Так или иначе – первый блин хоть и комом, но испекли. По результатам тренировки добавили еще пару канатов, и теперь за раз с «Варяга» десантировалось до двенадцати человек. Сейчас «Оклахома», переименованный варяжскими острословами в «Охламона», крейсировал в десяти милях от «Варяга», ближе к японскому берегу, под командой бывшего штурмана «Корейца» мичмана Бирилева. Ему и командовавшему крейсирующей мористее «Марьей Ивановной» мичману Петру Губонину было приказано при появлении крейсеров дать серию из трех ракет черного дыма и не путаться под ногами у «Варяга», когда тот пойдет на перехват.

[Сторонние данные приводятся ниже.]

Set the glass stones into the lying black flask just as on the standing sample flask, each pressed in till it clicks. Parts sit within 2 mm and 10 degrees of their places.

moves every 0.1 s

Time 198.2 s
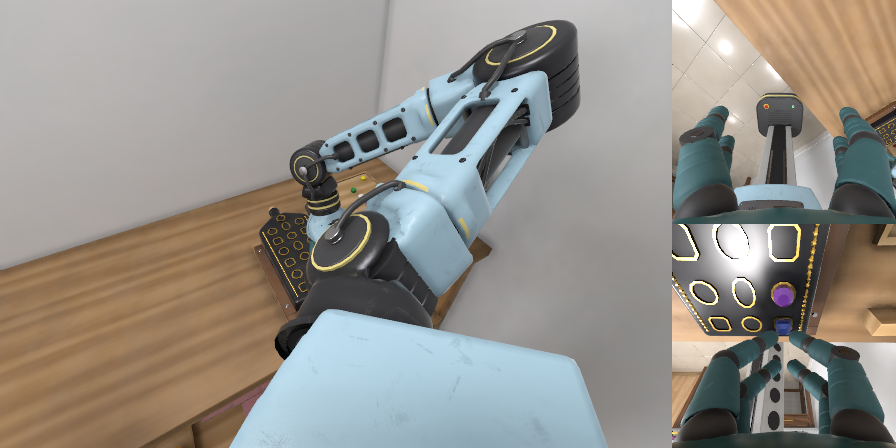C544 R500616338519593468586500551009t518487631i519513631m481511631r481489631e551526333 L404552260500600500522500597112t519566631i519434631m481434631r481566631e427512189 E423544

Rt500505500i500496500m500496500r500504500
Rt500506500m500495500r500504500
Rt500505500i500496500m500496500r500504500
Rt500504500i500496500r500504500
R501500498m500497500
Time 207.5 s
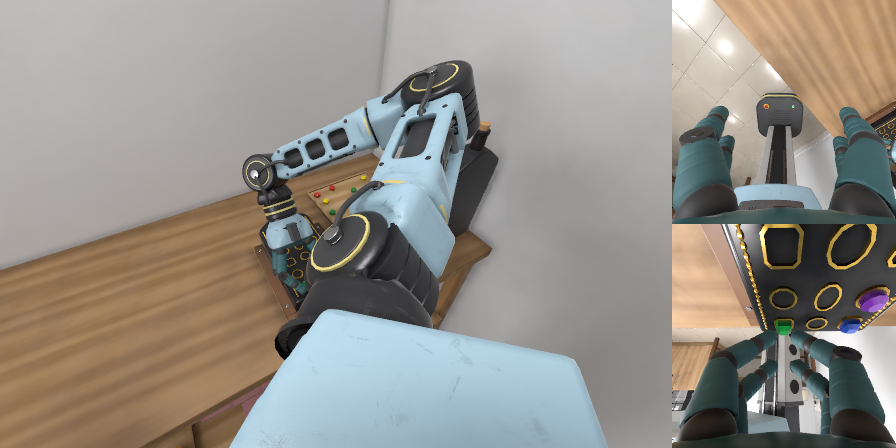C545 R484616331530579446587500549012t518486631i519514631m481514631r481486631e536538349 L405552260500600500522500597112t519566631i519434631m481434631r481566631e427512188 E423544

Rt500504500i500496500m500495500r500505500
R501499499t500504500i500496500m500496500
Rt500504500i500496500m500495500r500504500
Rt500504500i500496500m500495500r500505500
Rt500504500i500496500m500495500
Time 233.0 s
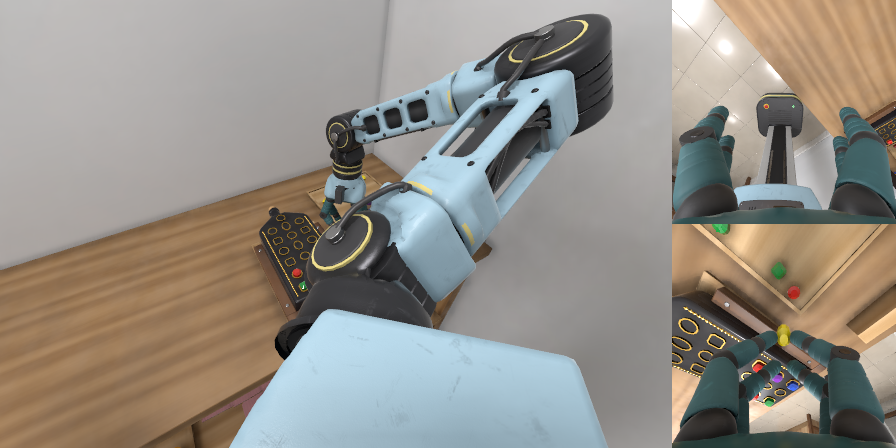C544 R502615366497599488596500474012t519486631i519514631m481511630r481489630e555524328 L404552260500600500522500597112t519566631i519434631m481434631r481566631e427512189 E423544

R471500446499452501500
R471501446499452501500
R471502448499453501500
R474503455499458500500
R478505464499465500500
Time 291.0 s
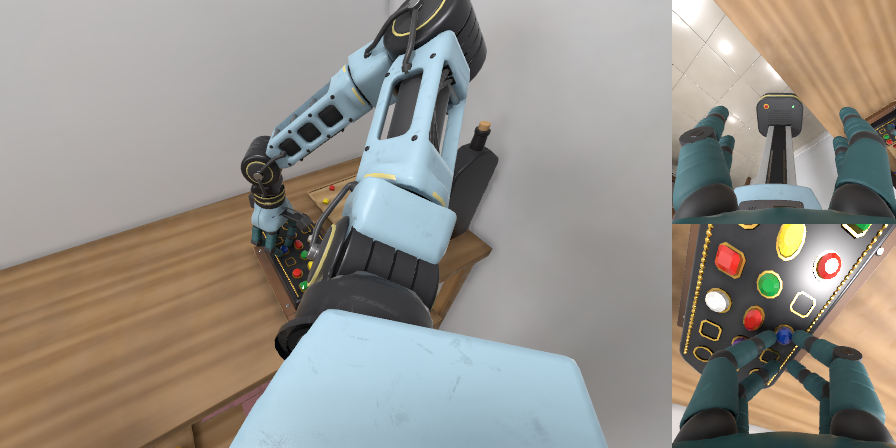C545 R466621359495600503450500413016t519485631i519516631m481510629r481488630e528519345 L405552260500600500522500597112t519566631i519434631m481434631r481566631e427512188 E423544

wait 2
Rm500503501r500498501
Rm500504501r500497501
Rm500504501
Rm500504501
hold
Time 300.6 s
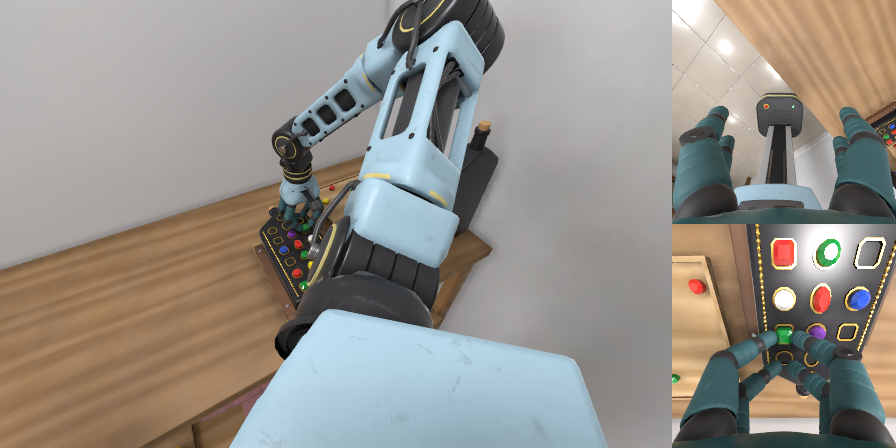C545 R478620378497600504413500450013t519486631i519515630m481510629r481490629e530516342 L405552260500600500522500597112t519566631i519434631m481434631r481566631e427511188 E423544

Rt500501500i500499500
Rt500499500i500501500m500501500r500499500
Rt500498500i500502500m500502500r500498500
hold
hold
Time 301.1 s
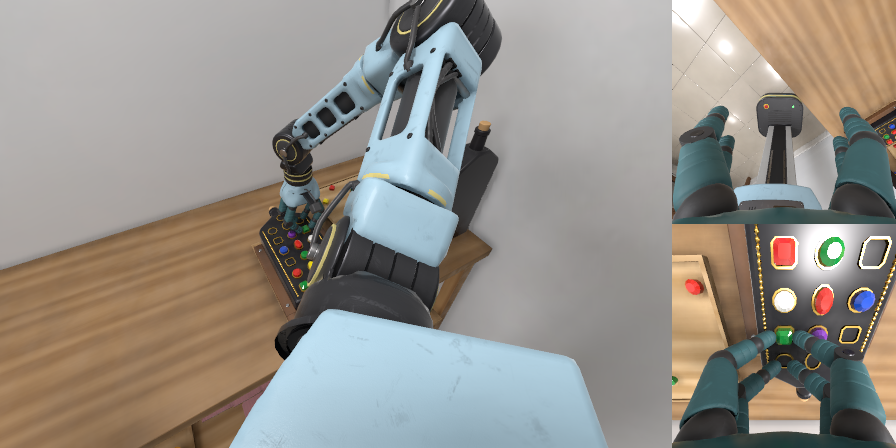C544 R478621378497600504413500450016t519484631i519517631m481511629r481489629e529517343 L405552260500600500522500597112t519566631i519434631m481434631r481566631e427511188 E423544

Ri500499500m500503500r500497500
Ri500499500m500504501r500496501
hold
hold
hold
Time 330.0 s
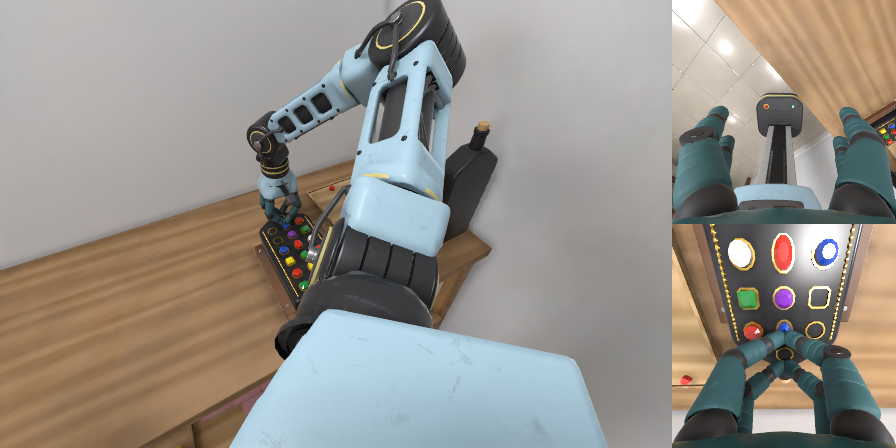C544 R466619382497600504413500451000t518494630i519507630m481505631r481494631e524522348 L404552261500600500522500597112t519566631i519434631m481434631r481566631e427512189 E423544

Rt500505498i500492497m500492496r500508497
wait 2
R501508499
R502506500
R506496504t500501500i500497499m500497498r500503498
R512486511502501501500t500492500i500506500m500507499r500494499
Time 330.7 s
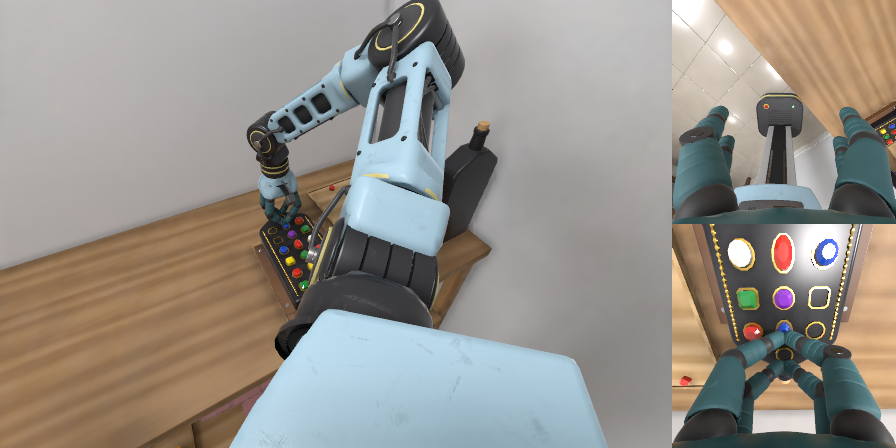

Еще одной жертвой «Варяга» стал японский каботажный пароход «Сикоко-Мару» на полторы тысячи тонн, оказавшийся в плохом месте в плохое время. Он был зафрахтован флотом и шел с грузом рыбы и риса в Йокосуку, так что теперь до Владивостока о питании команды можно было не беспокоится, хотя меню и будет несколько однообразным. После перегрузки провизии на «Варяг» он был утоплен подрывными патронами. В этот раз операцию по десантированию решили не проводить, так как море было не слишком спокойно, и остановили его традиционным выстрелом под нос с последующим подходом досмотровых партий на лодках.
– Всеволод Федорович, Всеволод Федорович!!! Вам плохо? Позвать врача???
– Да нет, не хуже, чем обычно, а в чем дело?
– Да я уже пару минут вас зову а вы не отвечаете, нельзя же так пугать людей, право слово!
– Простите, задремал, наверное, разморило на солнце, или просто задумался не на шутку, сам не пойму. А по какому поводу вы на этот раз мой хрупкий сон прервали, разлюбезный мой Вениамин Васильевич?[43]43
Оценить юмор командира не смотревший «Белое солнце пустыни» старший офицер не мог.
[Закрыть] Чем-то еще недовольны?
– Это уже не важно, на горизонте у берега дым. Много. И с «Марьи Ивановны», тьфу, черт, привязалось, с «Мари-Анны», дали серию ракет. Кажется, началось, вы опять угадали.
«Еще бы не угадать-то, посидел бы ты, милай, на Цусимском форуме[44]44
http://tsushima.borda.ru
[Закрыть] с мое…», – пронеслось в мозгу Руднева.
Осторожно, на экономичных двенадцати узлах, на плавно сходящихся курсах «Варяг» начал красться в сторону добычи с расчетом сблизиться с жертвами в начале сумерек. В сторону «Охламона» с «Варяга» ушла ракета былого дыма, по которой он должен был идти в сторону берега, и ждать дальнейшего развития событий.
Глава 4
В борт ударили бортом, перебили всех потом!
Тихий океан, 30 миль от побережья Японии. 12 февраля 1904 года.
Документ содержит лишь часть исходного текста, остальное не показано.